I'm trying to understand deeper linking process and linker scripts...looking at binutils doc i found a simple linker script implementation that i've improved by adding some commands:
OUTPUT_FORMAT("elf32-i386", "elf32-i386",
"elf32-i386")
OUTPUT_ARCH(i386)
ENTRY(mymain)
SECTIONS
{
. = 0x10000;
.text : { *(.text) }
. = 0x8000000;
.data : { *(.data) }
.bss : { *(.bss) }
}
My program is a very simple program:
void mymain(void)
{
int a;
a++;
}
Now i tried to build an executable:
gcc -c main.c
ld -o prog -T my_script.lds main.o
But if i try to run prog
it receives a SIGKILL
during startup. I know that when a program is compiled and linked with the command:
gcc prog.c -o prog
the final executable is the product also of other object files like crt1.o
, crti.o
and crtn.o
but what about my case? Which is the correct way to use this linker scripts?

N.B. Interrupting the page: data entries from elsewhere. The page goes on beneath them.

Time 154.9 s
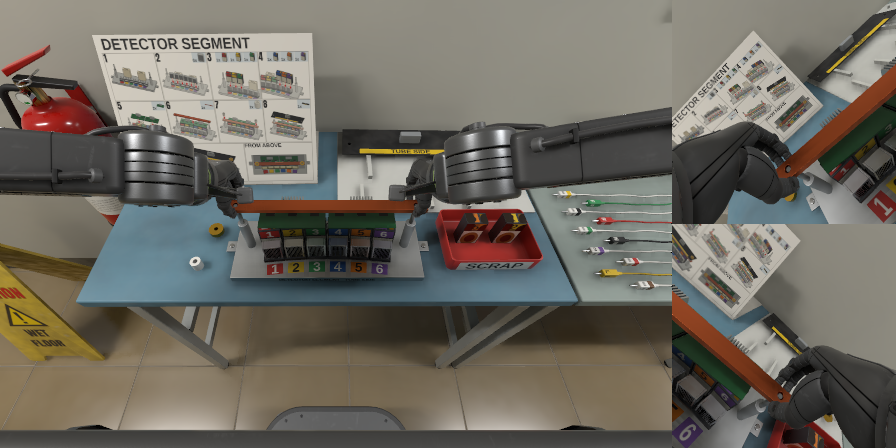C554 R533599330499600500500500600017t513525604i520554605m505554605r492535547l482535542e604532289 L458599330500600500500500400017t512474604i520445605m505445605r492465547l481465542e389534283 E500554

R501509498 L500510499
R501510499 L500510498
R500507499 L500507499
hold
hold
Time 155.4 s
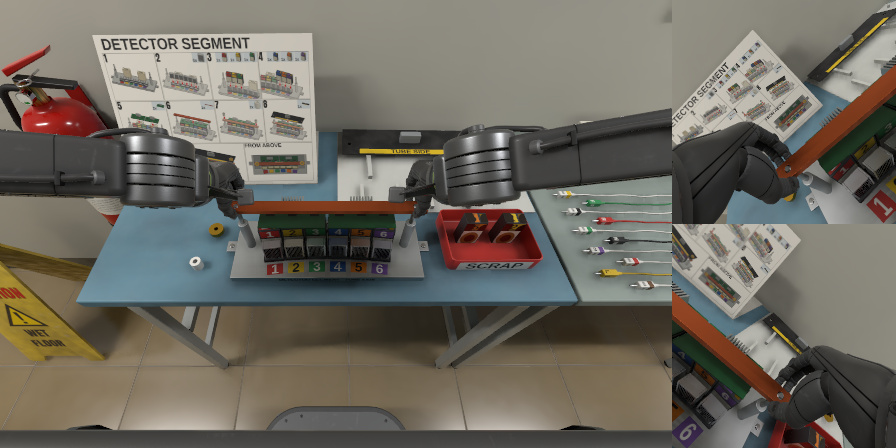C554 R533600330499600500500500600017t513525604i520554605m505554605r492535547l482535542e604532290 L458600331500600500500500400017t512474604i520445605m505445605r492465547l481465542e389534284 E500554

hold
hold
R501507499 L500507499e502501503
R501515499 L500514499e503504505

I suspect that your code is running just fine, and getting into trouble at the end: what do you expect to happen after the a++
?
mymain()
is just an ordinary C function, which will try to return to its caller.

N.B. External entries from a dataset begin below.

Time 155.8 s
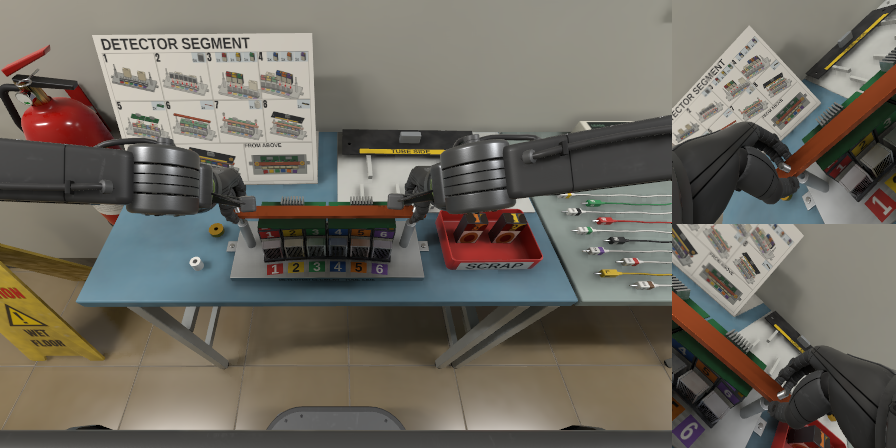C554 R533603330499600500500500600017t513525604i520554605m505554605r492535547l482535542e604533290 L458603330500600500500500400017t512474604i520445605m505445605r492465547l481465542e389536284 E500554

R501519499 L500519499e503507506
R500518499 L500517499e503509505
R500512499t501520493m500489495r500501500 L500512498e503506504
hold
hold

But you've set it as the ELF entry point, which tells the ELF loader to jump to it once it has loaded the program segments in the right place - and it doesn't expect you to return.
Those "other object files like crt1.o
, crti.o
and crtn.o
" normally handle this stuff for C programs. The ELF entry point for a C program isn't main()
- instead, it's a wrapper which sets up an appropriate environment for main()
(e.g. setting up the argc
and argv
arguments on the stack or in registers, depending on platform), calls main()
(with the expectation that it may return), and then invokes the exit
system call (with the return code from main()
).
[Update following comments:]
When I try your example with gdb
, I see that it does indeed fail on returning from mymain()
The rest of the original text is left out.